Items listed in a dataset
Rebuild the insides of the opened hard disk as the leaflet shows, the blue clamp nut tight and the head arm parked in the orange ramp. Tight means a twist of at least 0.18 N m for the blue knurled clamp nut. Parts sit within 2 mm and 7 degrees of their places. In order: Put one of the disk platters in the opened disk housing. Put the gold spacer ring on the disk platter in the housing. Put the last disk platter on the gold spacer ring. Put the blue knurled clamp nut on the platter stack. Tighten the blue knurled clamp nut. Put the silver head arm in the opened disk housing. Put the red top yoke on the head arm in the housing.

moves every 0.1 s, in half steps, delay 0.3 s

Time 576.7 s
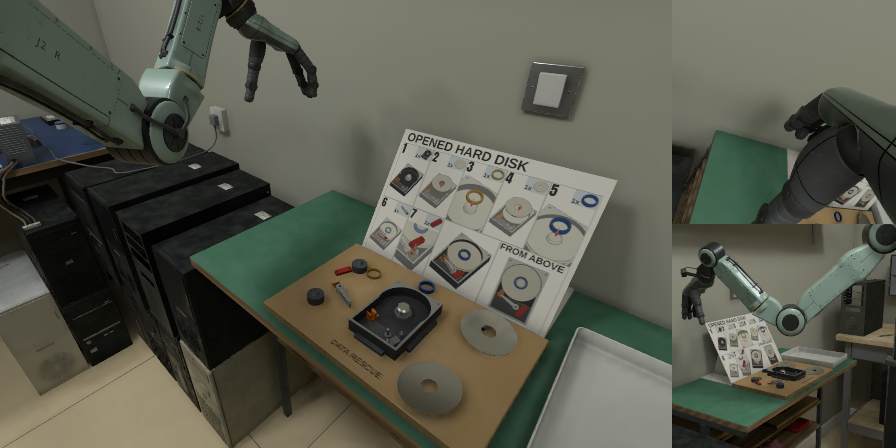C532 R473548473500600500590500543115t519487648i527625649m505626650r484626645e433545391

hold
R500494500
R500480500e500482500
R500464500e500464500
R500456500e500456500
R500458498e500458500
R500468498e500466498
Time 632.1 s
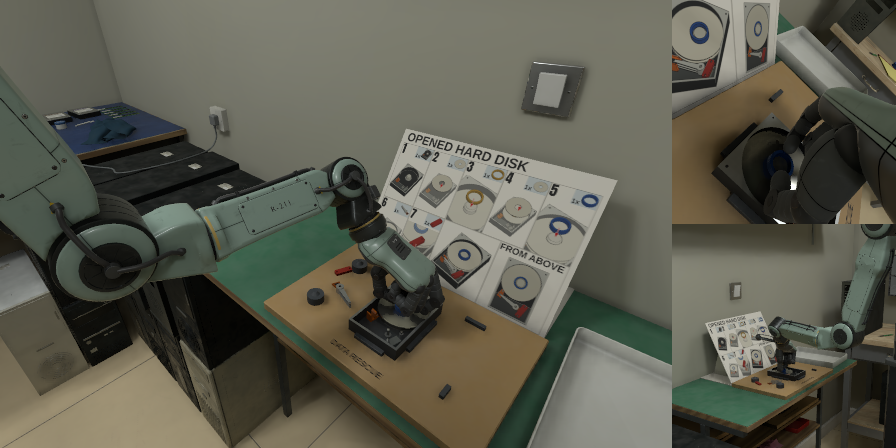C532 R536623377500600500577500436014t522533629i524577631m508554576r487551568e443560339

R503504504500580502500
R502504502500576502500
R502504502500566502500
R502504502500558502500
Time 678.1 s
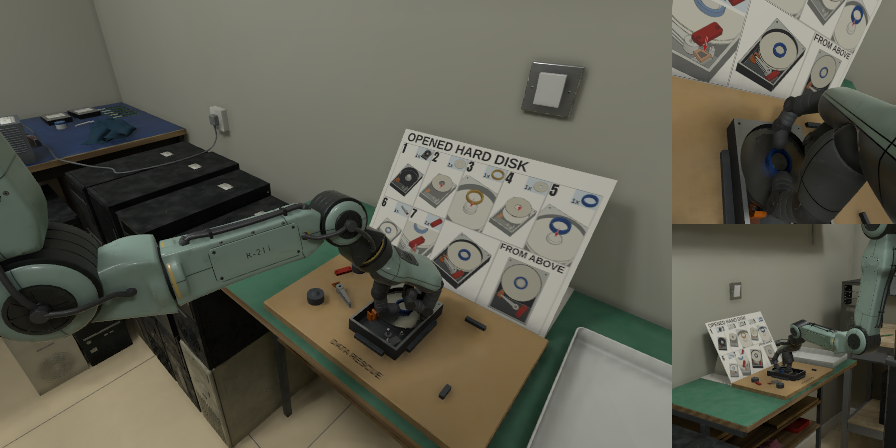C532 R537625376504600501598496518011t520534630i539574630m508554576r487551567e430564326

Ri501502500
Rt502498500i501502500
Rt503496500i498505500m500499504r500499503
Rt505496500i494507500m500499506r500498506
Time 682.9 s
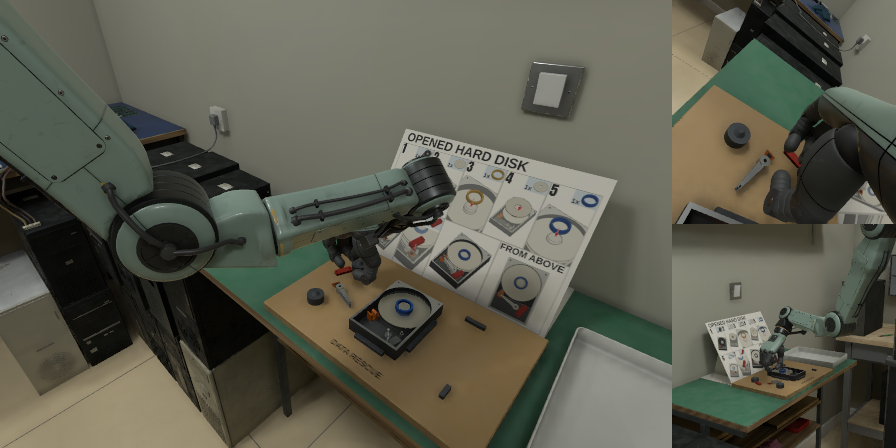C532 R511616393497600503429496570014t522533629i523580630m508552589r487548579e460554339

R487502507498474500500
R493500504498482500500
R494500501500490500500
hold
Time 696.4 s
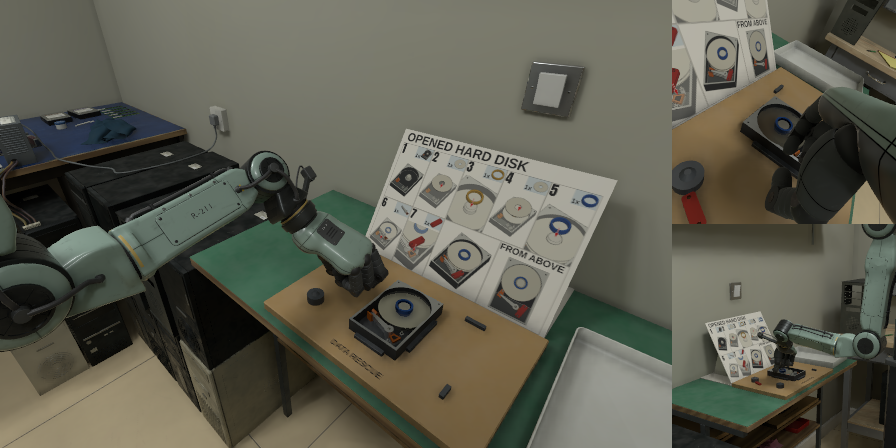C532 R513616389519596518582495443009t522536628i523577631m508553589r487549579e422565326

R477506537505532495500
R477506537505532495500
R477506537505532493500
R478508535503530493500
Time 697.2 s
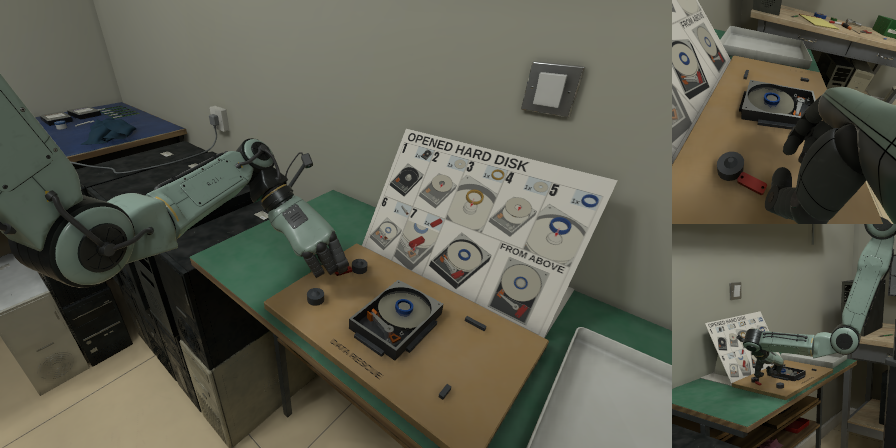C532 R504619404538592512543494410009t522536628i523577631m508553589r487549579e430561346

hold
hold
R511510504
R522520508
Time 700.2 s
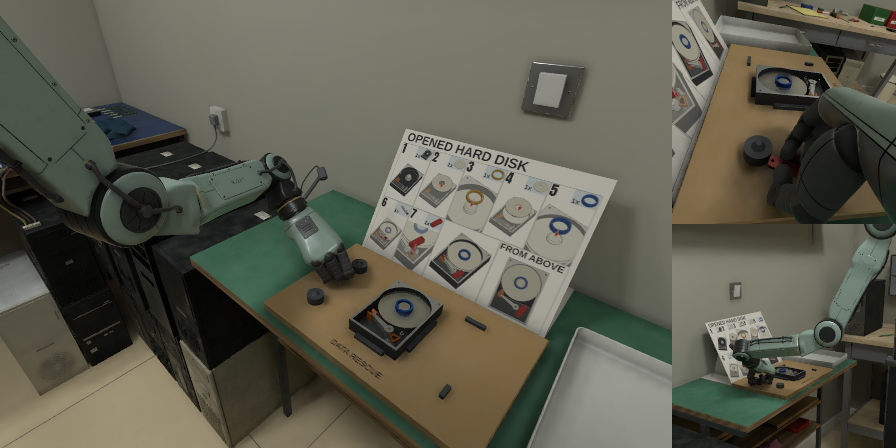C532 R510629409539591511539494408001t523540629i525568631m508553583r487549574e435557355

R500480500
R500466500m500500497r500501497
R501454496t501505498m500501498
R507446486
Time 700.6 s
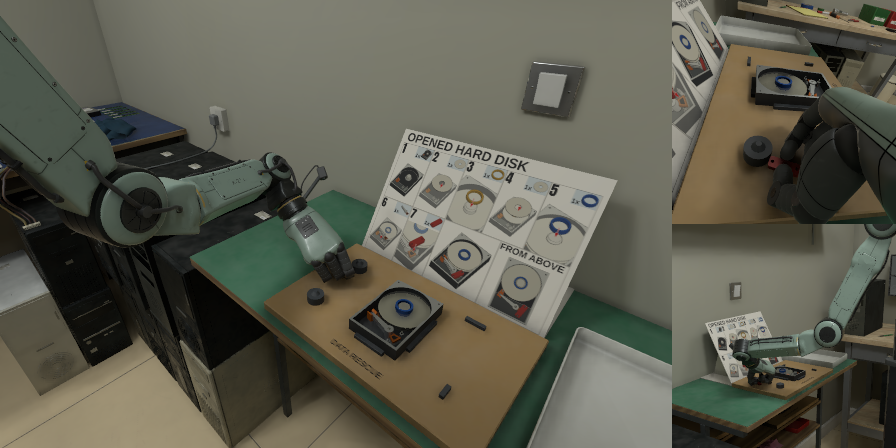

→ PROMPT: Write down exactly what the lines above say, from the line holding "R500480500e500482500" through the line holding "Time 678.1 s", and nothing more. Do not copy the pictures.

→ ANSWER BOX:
R500480500e500482500
R500464500e500464500
R500456500e500456500
R500458498e500458500
R500468498e500466498
Time 632.1 s
C532 R536623377500600500577500436014t522533629i524577631m508554576r487551568e443560339

R503504504500580502500
R502504502500576502500
R502504502500566502500
R502504502500558502500
Time 678.1 s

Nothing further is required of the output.